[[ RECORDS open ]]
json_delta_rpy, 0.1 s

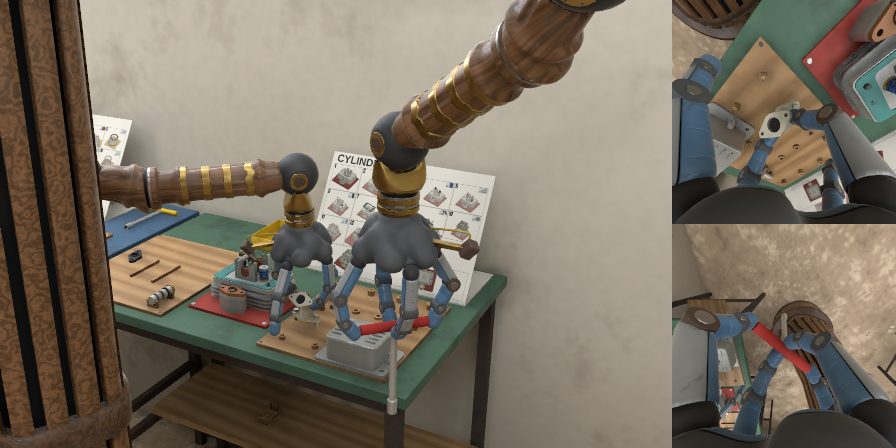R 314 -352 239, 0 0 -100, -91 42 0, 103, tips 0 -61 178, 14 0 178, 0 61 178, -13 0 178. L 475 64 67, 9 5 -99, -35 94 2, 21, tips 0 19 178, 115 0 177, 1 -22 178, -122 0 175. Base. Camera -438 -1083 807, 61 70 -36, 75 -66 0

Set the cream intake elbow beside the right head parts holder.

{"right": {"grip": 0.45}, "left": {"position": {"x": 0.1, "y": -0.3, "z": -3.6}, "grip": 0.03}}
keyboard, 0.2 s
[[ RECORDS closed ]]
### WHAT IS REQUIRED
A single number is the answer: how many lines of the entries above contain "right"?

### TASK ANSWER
2